The real value of a skynet firewall is outbound blocking

This is correct - limiting the user's access to potentially malicious IPs, if eventually missed by other active protections. Many people believe the more layers of protection the better. This is not always the case. More trusted sources filter real threats, less trusted ones add mostly false positives. Posts like this one are all over AddOns forum.

 

[bluepoint]

This is correct - limiting the user's access to potentially malicious IPs, if eventually missed by other active protections. Many people believe the more layers of protection the better. This is not always the case. More trusted sources filter real threats, less trusted ones add mostly false positives. Posts like this one are all over AddOns forum.

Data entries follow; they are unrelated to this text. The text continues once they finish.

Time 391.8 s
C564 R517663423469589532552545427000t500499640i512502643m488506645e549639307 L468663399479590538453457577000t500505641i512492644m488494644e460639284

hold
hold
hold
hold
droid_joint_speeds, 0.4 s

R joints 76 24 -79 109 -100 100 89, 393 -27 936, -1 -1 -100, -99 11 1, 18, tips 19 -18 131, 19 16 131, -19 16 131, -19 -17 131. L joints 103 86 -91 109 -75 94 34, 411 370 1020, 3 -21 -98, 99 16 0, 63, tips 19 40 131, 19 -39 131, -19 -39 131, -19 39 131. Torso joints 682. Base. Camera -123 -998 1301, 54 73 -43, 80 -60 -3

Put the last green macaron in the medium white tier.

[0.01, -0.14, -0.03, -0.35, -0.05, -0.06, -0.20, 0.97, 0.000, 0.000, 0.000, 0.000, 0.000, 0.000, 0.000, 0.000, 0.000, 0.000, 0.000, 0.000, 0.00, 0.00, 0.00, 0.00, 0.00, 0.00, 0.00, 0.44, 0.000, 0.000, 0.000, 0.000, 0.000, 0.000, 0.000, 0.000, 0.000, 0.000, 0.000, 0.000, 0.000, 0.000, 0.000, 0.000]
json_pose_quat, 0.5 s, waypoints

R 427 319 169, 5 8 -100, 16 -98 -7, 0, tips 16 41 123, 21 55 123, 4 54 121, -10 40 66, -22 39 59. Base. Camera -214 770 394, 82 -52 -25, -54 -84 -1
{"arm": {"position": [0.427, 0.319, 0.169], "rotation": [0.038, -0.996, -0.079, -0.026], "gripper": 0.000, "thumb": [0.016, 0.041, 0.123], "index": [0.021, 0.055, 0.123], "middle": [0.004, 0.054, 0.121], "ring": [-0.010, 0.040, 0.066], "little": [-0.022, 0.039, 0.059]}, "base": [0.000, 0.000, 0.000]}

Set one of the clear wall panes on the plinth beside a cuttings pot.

The whole time I've use skynet, I have not seen it block microsoft updates even MO updates. Most of my "possible" false positive were pool.ntp ip's which I ignore cause it's possible they are really tainted with malware, those that are poorly managed. It's one reason I don't use those servers.

 

[Clark Griswald]

+1 skynet in "vanilla" mode and never had MS Updates blocked.
I agree that a double-NAT scenario would be nice, except The Wife is concerned about the amount of "equipment" we currently use.
AiP and skynet both give information regarding the block, which is great. Perhaps it's The Griswald Luck, but I don't remember any false positives from either. Not so much "novice obsession", yet I checked the gui/logs when TM and script were first installed, but now I check every few days to verify nothing is amiss.
Edit: I did have an " *oob obsession", but that was at Christmas time a few years back.